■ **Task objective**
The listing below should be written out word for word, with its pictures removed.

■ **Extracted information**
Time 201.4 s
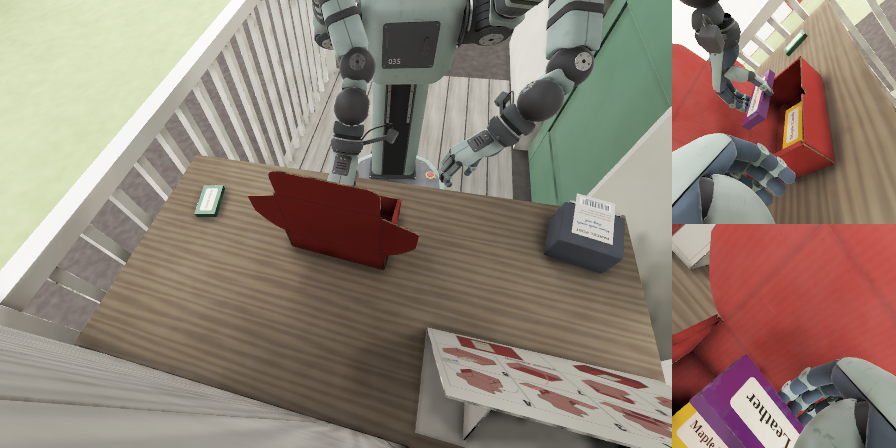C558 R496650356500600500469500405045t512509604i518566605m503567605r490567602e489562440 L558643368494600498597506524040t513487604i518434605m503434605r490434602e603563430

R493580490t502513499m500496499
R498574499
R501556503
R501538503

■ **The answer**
Time 201.4 s
C558 R496650356500600500469500405045t512509604i518566605m503567605r490567602e489562440 L558643368494600498597506524040t513487604i518434605m503434605r490434602e603563430

R493580490t502513499m500496499
R498574499
R501556503
R501538503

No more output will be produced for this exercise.